Firefox is stepping up its blocking game

Mozilla turned the blocking of third-party tracking cookies on by default this week with the release of Firefox 69. Although the feature has been available since October’s Firefox 63, this week’s build is the first to enable the feature by default, even for existing users who are just upgrading.

Tracker blocking

Mozilla says that it’s not trying to block actual ads, only trackers. For the most part, it has succeeded; in our testing, we frequently saw 30 or more tracking elements blocked on sites whose ads still display. The balance Mozilla is aiming for here is an increase in privacy for users, along with faster page load times—but without harming small websites and content creators who rely on revenue generated by ads from the same third-party networks whose trackers are being blocked.

Mozilla is clearly not done with its user-shielding efforts. Clicking the shield icon in the address bar in Firefox 69 just gives you a flat list of cookies, both allowed and blocked. Firefox 70 Beta takes things a step further by breaking them into categories, including Cross-Site Tracking Cookies, Fingerprinters, Tracking Content (which effectively means “ads” and is still allowed by default), Social Media Trackers, and Cryptominers. The beta will drop a notification down from the address bar the first time the user encounters a Social Media Tracker, inviting exploration into the settings.

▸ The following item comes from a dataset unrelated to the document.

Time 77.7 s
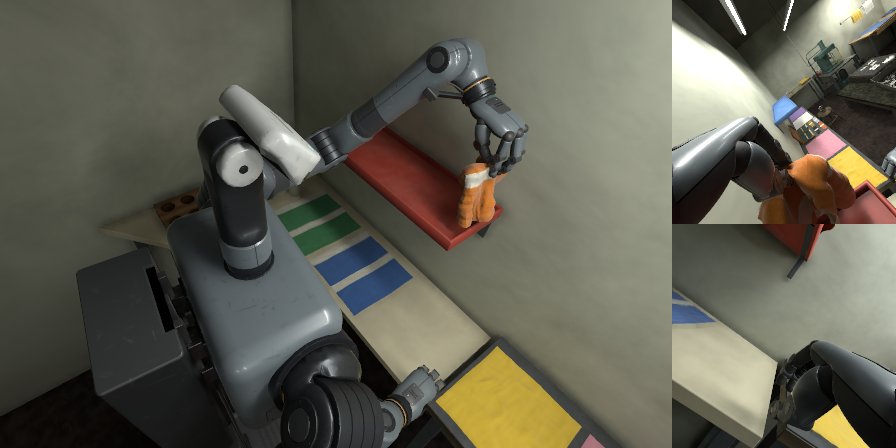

Firefox 70 Beta also adds a new “blocking report,” which allows the user to see aggregate statistics of all the content blocked in the past week.

Autoplay blocking

Firefox has automatically blocked the autoplay of videos with audio content since April. Firefox 69 adds the optional ability to block autoplay of all videos, with or without audio content. Turning this setting on can dramatically improve page load times and decrease battery usage (and the amount of data consumed) when browsing sites with tons of embedded videos.

Firefox 69 also asks for user permission before allowing any Flash content to run. This will hopefully help light a fire under any remaining Web developers who haven’t gotten the message about Flash’s 2020 death certificate.

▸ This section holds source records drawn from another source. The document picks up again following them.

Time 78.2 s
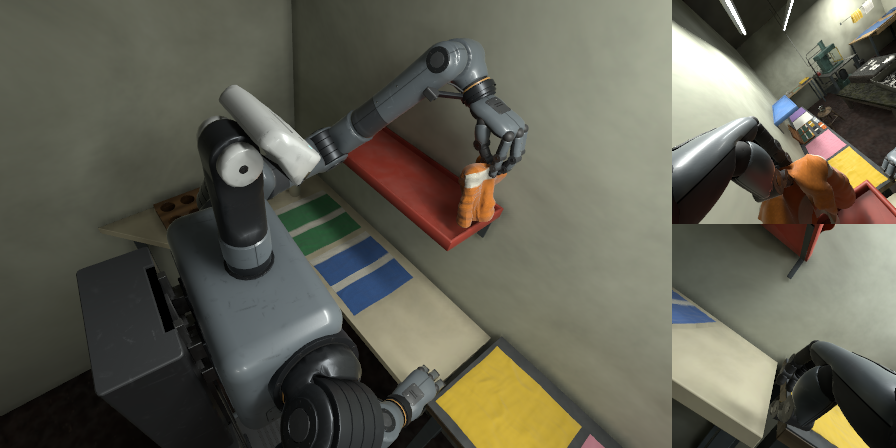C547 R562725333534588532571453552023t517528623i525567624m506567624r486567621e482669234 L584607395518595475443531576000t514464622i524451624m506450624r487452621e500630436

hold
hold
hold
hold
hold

Increased battery life for Mac users

Firefox users with Macbooks have long been frustrated with the browser’s battery consumption. Firefox 70 reverses the trend, with Firefox developer Henrik Skupin claiming power consumption dropping to a third or less of what it was. This is a Mac-specific fix, made possible by a platform switch from Firefox’s native rendering engine to MacOS’ CoreAnimation engine. The necessary code is available in current Nightly builds or the most current Developer edition.